Religions include Roman Catholic 43.5%, Protestant and other Christian 36%, Muslim 10%, animist 3.3%, other 6%, and none 1.2% (2020 figures).

Languages include French (official since colonial rule), Fang, Myene, the Teke group, Punu, and Njebi.

According to research conducted in 2011 at the University of Western Cape:

It has been noted that French is increasingly be-coming the mother tongue and the initial language of the younger generations in urban Gabon (Pambou, 1998:147; Ndinga-Koumba-Binza, 2005a:72 & 2005b:141; Idiata, 2008:85; cf. Blanchon, 1994). In fact, studies by Ntong Amvame (1984), Bouché (1998), Mbondzi (1998), Ompoussa (1998), Itembo (1999) and Mouloungui Nguimbyt (2002) have shown that pupils of various ages and grades at schools learn French more efficiently than any other Gabonese language. Idiata (2008:200 & 2009:126) has also noted that some pupils do not speak any of the Gabonese native languages at all. One of the reasons for this phenomenon (i.e. French being the mother tongue of younger generations) is cross-ethnic marriages.

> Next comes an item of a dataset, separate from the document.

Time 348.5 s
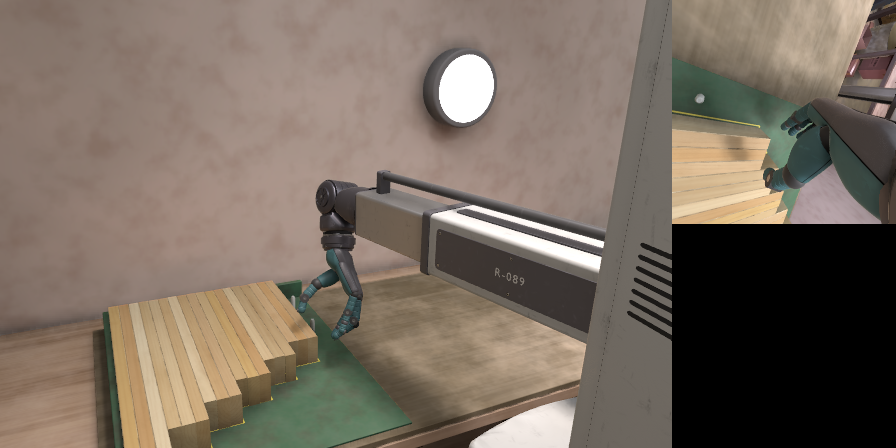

In fact, many couples of mixed ethnicity prefer French rather than Gabonese native languages as the code for better communication within the family. Children from a family of this kind have no choice but to acquire French as their first language. The children learn the language at home from the parents before they even get to school, therefore lessening the chances of learning any of the Gabonese native languages.

This urbanisation is also to be considered as a cause for French being the initial language of Gabonese younger generations. In fact, “in certain urban contexts there is a large degree of learning by contact at an early age” (Lafage, 1993:216).